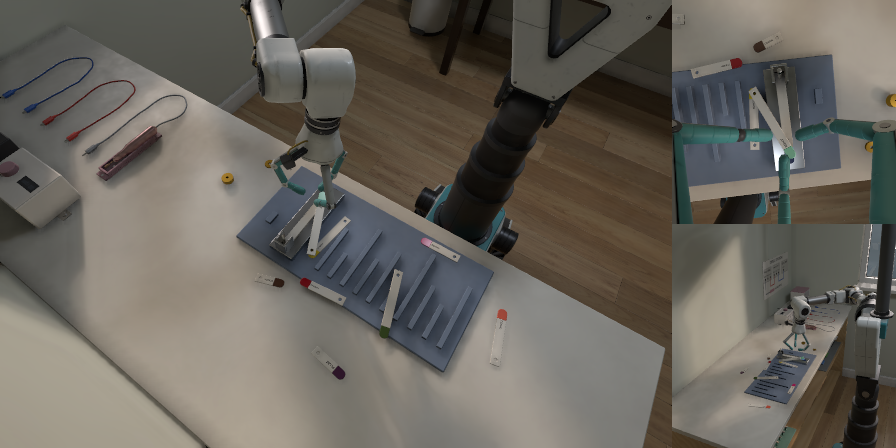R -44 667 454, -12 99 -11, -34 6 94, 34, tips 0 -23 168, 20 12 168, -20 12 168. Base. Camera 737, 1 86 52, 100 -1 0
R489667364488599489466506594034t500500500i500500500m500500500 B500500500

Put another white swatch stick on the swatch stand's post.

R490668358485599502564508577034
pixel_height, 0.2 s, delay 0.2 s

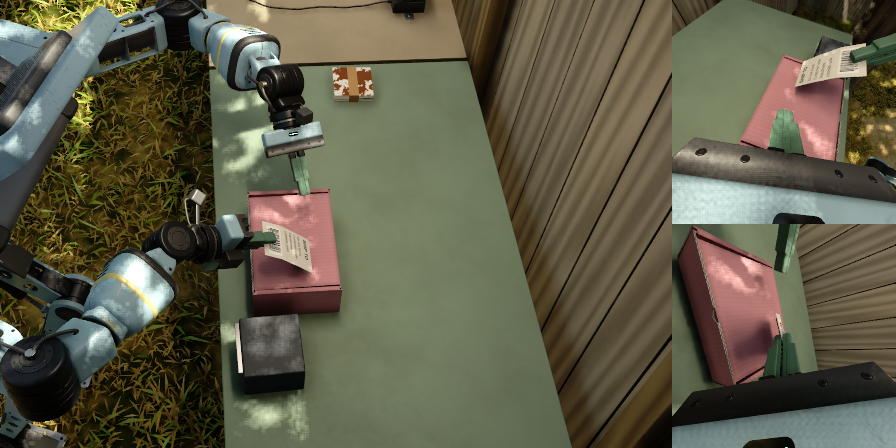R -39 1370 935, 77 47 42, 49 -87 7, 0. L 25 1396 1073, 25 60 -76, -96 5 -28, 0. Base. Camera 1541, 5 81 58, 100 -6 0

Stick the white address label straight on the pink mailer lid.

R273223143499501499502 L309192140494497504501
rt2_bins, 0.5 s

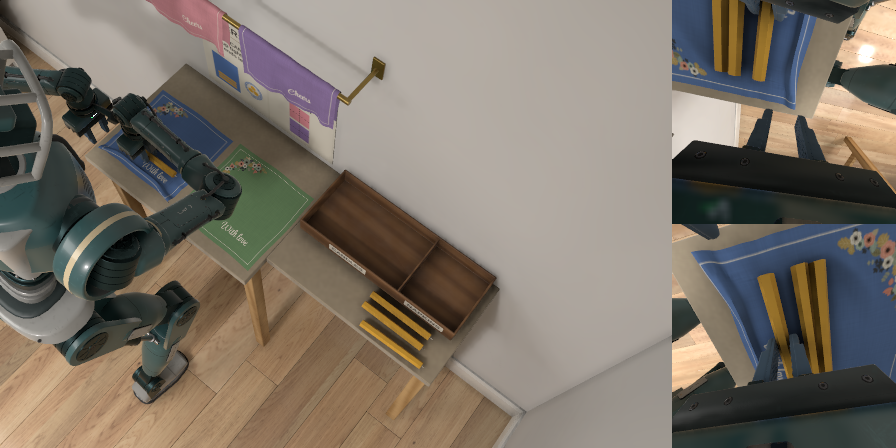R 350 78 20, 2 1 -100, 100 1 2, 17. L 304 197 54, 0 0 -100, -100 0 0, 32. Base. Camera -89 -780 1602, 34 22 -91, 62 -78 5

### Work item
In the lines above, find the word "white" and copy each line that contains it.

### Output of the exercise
Put another white swatch stick on the swatch stand's post.
Stick the white address label straight on the pink mailer lid.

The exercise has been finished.